As endings go though they have a pretty spectacular one. All nine of them are invited on their last Friday back to one friend’s house. They have a ball. On Sunday they are treated to an afternoon of Karting by one of the Dads. They taxi with him out there, have a blast and then back to his house for pizza. Then on Tuesday they leave the school for the last time. A guard of honour is formed outside by the rest of the boys. The 6th classes emerge and wend their way through to applause and high fives and the younger boys singing out their version of Adele’s ‘Someone like you’…

We’ll never find someone like you

We wish nothing but the best for you

Come visit us someday

In our hearts you’ll always stay

Sixth class you have been great

We’ll miss you in sport, work and play

Muffled sobs from parents of the leaving boys accompanies the singing. It’s too much. This ending for the parents. But this is just the beginning of the end. There’s a graduation Mass followed by the individual wishes for the future of each boy being released up into the sky in a white balloon. The basket case mothers take shots of their son’s wishes flying high and the dads clap and cheer. But it is still not over. There’s a show to entertain the parents and relatives. A band and tricks and skits and laughter. Then marque 2 takes the microphone to sing solo. I had tried to deter him, like any good mother would. What if it all goes horribly wrong? What if the notes go or the words go? What if…? Can you not get a few pals to join in? ‘I’m going to do it Mum’ he had told me ‘because if I don’t I might regret it’. Simple as.
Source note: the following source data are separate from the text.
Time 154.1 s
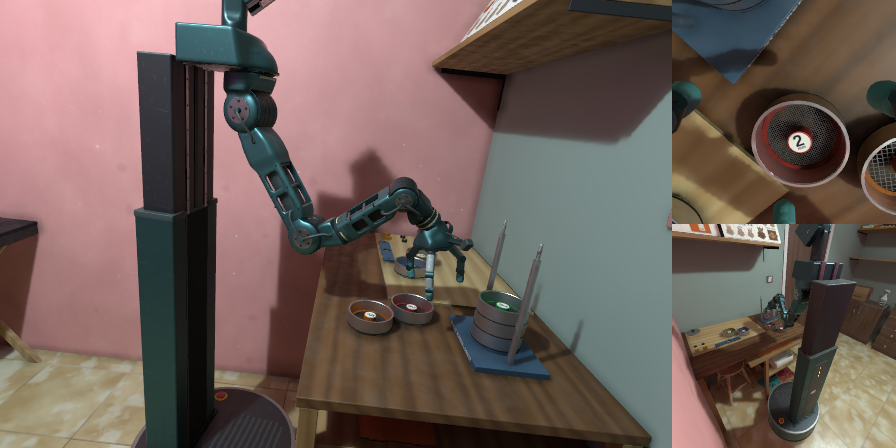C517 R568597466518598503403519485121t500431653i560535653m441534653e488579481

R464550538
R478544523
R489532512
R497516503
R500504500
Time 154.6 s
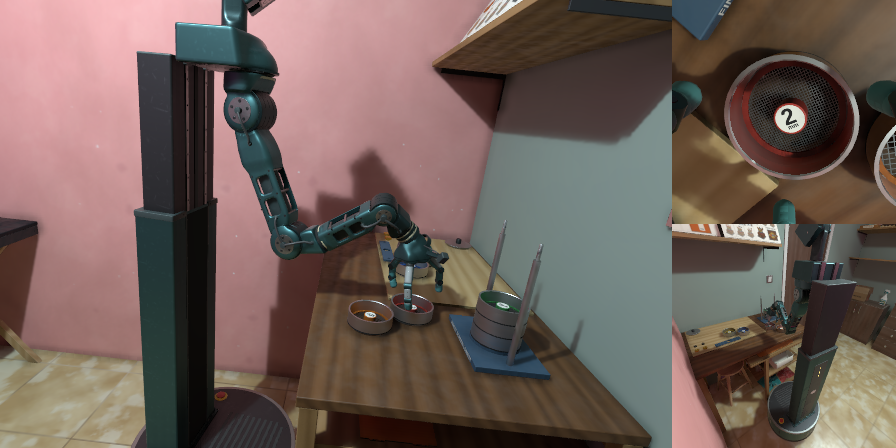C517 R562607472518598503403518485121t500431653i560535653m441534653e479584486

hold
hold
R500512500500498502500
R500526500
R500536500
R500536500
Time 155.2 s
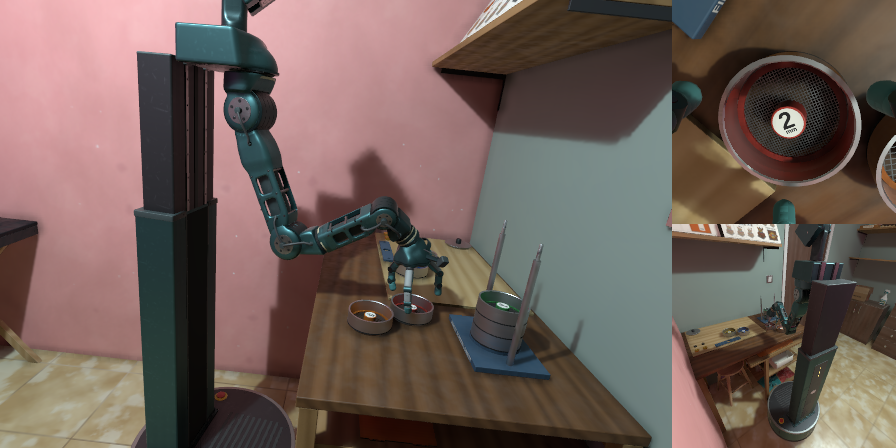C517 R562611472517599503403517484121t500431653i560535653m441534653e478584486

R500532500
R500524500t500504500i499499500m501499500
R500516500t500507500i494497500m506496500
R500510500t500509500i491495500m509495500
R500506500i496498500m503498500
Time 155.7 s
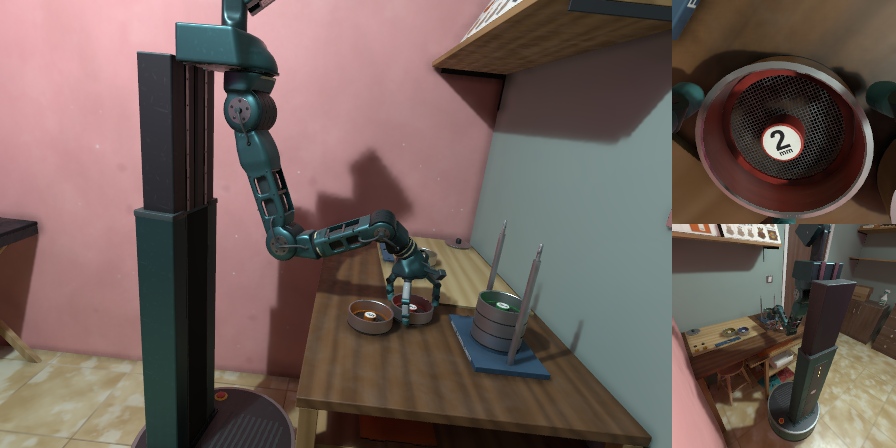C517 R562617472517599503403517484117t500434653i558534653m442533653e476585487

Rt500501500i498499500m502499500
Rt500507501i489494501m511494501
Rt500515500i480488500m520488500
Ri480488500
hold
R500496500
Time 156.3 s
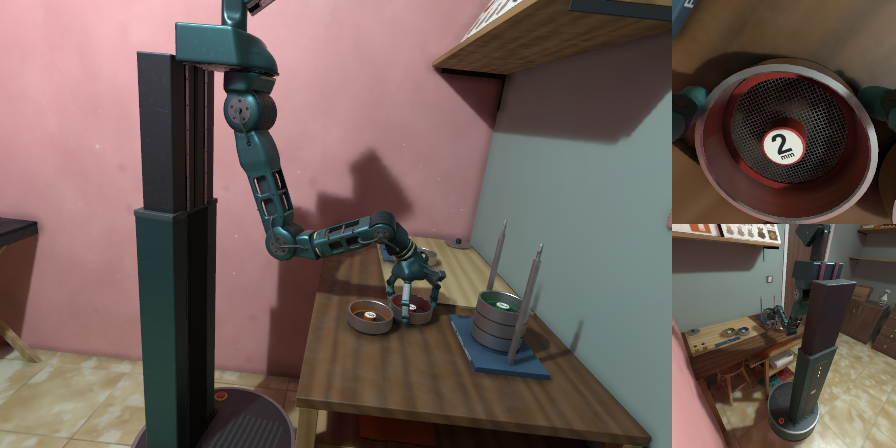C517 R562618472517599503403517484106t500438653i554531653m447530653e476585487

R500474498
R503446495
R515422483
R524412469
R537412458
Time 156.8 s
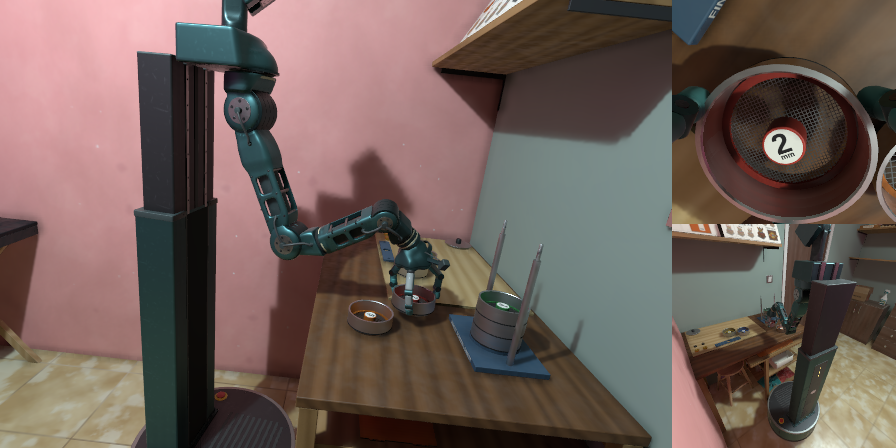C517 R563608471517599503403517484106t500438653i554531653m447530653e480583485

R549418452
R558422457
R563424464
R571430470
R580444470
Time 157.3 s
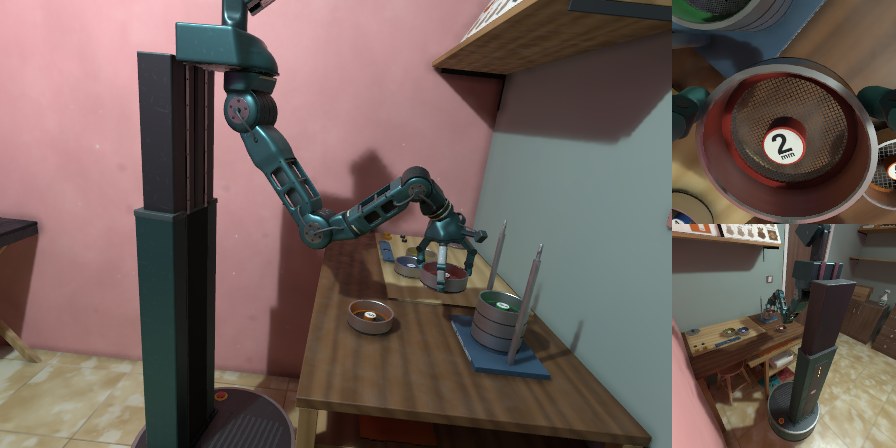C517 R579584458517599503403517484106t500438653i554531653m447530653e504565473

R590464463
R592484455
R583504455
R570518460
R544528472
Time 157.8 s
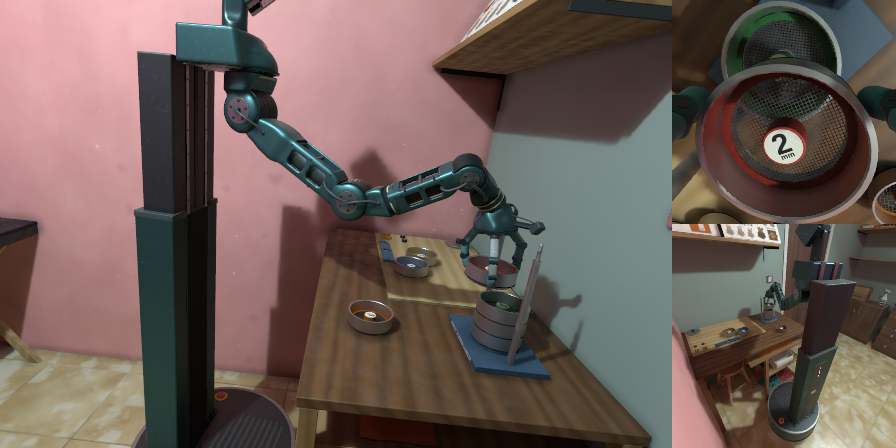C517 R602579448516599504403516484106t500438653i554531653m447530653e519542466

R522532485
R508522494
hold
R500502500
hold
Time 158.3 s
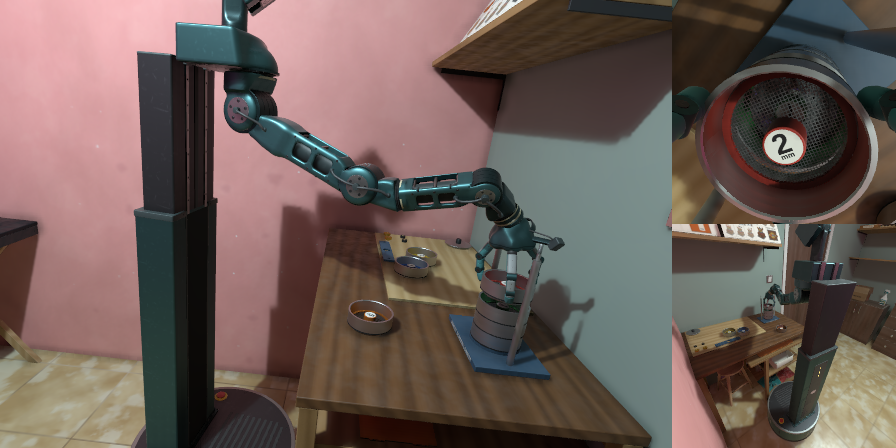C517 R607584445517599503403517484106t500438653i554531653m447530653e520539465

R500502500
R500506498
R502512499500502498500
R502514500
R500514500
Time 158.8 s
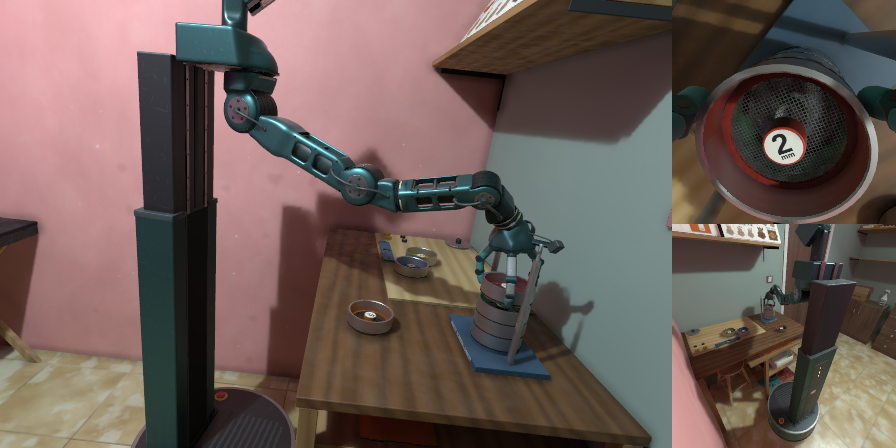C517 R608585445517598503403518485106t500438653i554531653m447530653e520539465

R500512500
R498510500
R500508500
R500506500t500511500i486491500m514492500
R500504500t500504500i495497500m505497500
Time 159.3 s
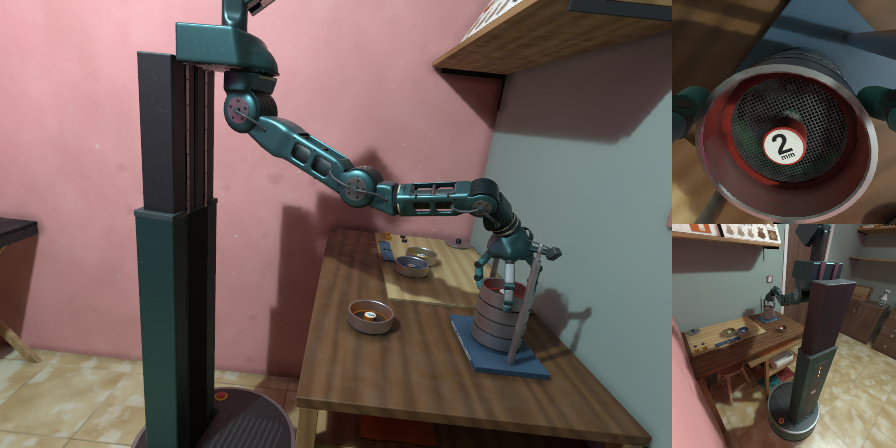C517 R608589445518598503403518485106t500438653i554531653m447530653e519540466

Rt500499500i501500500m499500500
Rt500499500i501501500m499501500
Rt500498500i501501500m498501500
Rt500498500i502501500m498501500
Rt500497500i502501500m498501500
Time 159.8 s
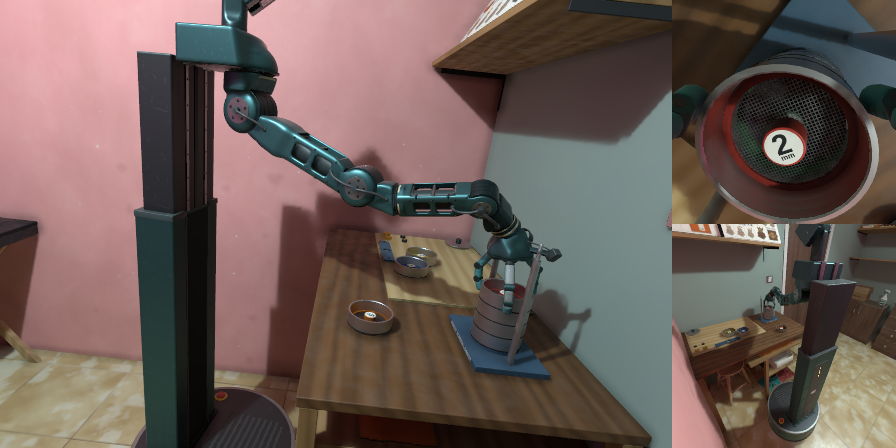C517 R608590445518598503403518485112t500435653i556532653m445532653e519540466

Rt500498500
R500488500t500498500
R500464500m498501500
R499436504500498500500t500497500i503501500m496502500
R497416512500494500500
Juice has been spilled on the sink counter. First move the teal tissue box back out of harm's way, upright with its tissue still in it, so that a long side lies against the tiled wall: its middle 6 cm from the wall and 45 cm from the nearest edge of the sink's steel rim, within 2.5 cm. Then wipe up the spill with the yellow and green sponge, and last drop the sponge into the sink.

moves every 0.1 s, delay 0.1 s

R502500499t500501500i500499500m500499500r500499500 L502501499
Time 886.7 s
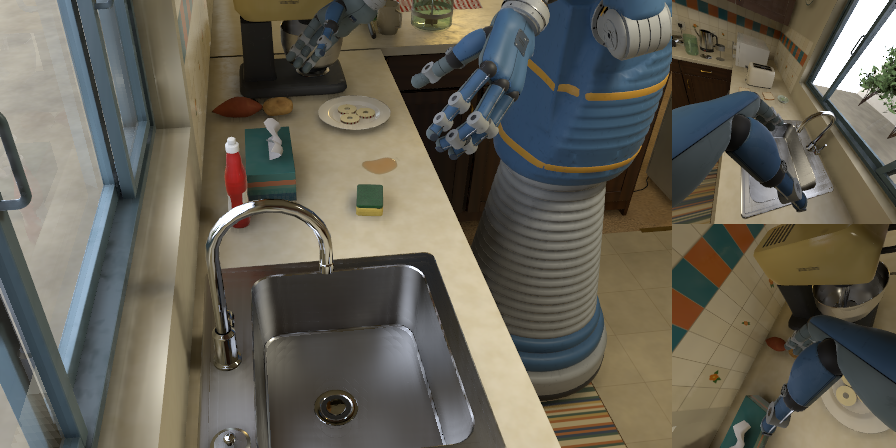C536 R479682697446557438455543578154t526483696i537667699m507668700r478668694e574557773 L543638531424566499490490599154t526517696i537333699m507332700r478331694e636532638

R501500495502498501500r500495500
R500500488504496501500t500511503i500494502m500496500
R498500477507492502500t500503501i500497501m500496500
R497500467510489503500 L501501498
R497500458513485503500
He stands up to the packed hall and releases his voice into the silence. Kodaline’s High Hopes interpreted and sung by a 12 year old, a hymn to the future for these dispersing boys. It’s one of the bravest things I’ve ever seen. I know a couple of words in that my heart is safe from an impending attack. It is a beautiful moment. Tissues are wrenched from sleeves and pockets to dab at stinging eyes. Something shifts in me too. If he can do that, he can do anything, and so can we all. So stop sweating the small stuff. Laugh about all the mini-annoyances, the paint on the shoes. That’s how it makes you feel. That the future is bright and safe in the hands of these brave young adventurous funny people. Come and join them.